P.S: Sie sollten umgehend einen Termin mit Herrn Rechtsanwalt Murmelmann vereinbaren. Die Sterne stehen gut für die Chance Ihres Lebens…“
Das war alles gewesen. Lina hatte zuerst einen Schreck bekommen. Was wollte die alte Dame ihr damit sagen? Aber dann ging alles ganz schnell. Und jetzt war Lina eine echte Kaffeehausbesitzerin. Und eine Wohnung (mit Balkon) nannte sie auch ihr Eigen. Und einen Garten, direkt angrenzend an den wunderschönen Kurpark. Plus Parkplätze, die waren auch wichtig! Naja, das war nun nicht gerade ausschlaggebend. Aber immerhin. Es gehörte alles IHR, Lina Siebenborn. Nicht schlecht für eine ehemalige „Tippse“ mit Mietwohnung in Frankfurt-Bornheim, oder?

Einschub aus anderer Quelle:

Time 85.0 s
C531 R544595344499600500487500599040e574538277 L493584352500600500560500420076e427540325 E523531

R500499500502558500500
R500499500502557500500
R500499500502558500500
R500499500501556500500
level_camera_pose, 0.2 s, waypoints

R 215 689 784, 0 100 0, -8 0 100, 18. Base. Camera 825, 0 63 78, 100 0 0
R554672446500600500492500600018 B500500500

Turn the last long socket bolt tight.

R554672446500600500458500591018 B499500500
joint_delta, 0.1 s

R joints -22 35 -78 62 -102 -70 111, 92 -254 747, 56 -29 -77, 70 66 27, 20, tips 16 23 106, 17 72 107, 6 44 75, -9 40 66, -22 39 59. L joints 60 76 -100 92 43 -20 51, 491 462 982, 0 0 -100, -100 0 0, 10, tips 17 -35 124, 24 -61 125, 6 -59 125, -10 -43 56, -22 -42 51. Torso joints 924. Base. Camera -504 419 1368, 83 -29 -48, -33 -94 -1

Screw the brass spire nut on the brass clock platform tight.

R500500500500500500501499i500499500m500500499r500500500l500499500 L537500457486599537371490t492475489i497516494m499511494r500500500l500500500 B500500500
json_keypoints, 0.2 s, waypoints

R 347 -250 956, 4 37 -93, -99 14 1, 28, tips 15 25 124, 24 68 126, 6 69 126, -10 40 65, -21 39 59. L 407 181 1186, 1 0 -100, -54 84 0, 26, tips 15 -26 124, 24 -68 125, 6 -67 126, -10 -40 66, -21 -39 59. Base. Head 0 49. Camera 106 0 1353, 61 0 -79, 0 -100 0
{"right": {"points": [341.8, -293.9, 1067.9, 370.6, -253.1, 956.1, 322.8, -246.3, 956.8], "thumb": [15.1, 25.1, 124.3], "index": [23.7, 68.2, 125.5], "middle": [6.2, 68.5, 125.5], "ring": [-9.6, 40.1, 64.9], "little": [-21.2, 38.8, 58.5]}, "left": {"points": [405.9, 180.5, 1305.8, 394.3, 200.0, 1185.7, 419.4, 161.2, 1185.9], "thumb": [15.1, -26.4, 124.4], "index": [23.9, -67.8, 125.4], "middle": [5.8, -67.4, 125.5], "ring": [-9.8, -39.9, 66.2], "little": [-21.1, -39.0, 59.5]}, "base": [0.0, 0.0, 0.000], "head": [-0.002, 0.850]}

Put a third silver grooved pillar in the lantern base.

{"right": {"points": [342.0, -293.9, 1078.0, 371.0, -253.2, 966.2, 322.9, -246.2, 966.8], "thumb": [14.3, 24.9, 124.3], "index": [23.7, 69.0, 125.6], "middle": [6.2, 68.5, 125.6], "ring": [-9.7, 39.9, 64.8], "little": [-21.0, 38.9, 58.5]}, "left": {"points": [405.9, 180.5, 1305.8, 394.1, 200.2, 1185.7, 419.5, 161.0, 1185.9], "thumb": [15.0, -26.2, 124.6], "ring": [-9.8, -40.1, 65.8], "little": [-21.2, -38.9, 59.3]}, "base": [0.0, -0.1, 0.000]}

Doch noch immer wusste sie nichts mit dem angebrochenen Silvesterabend anzufangen. Also zappte sie sich eher lustlos auch durchs Programm, vermutlich genauso wie Jan im gleichen Moment. Was für eine soziale Armut! Jeder saß allein zuhause auf der Couch, niemand wollte mehr heutzutage Kompromisse schließen, weder beim Fernsehprogramm noch beim Schlafen. Das moderne Individuum besteht zu jeder Zeit auf seinen gewohnten Komfort.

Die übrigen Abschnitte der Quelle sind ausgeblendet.